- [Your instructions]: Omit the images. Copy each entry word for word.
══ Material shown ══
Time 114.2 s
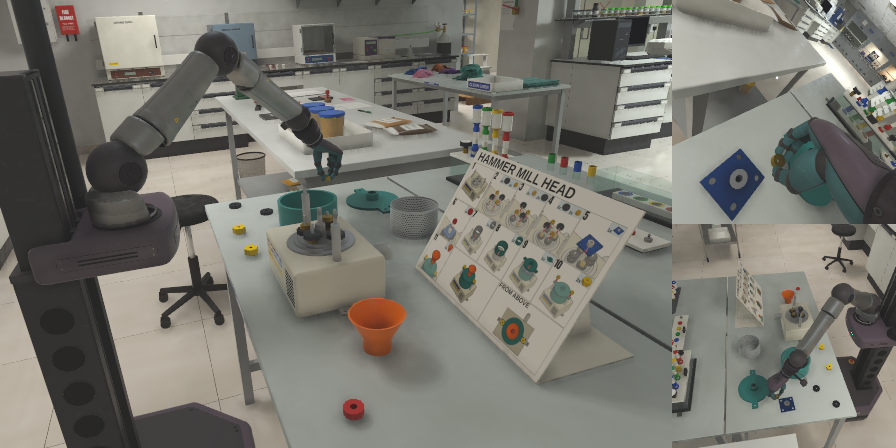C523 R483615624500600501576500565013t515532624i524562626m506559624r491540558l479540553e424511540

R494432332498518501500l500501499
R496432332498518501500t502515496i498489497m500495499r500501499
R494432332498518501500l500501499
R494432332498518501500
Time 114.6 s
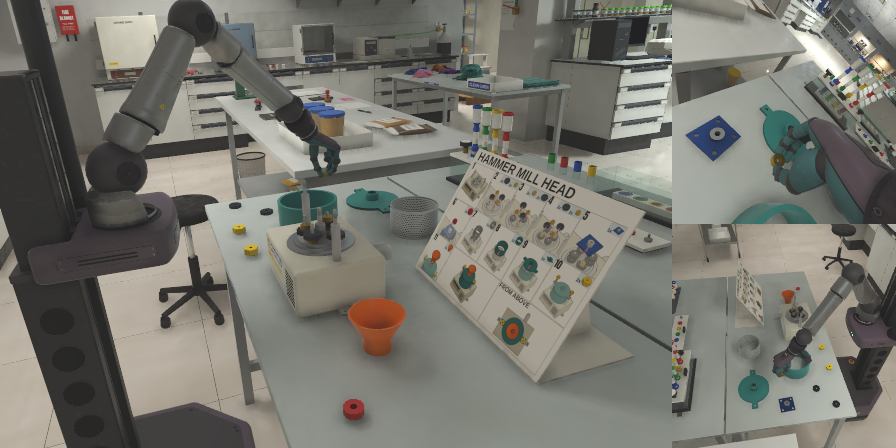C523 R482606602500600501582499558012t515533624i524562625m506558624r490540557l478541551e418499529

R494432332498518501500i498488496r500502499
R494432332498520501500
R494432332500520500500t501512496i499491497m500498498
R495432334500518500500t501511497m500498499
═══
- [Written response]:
Time 114.2 s
C523 R483615624500600501576500565013t515532624i524562626m506559624r491540558l479540553e424511540

R494432332498518501500l500501499
R496432332498518501500t502515496i498489497m500495499r500501499
R494432332498518501500l500501499
R494432332498518501500
Time 114.6 s
C523 R482606602500600501582499558012t515533624i524562625m506558624r490540557l478541551e418499529

R494432332498518501500i498488496r500502499
R494432332498520501500
R494432332500520500500t501512496i499491497m500498498
R495432334500518500500t501511497m500498499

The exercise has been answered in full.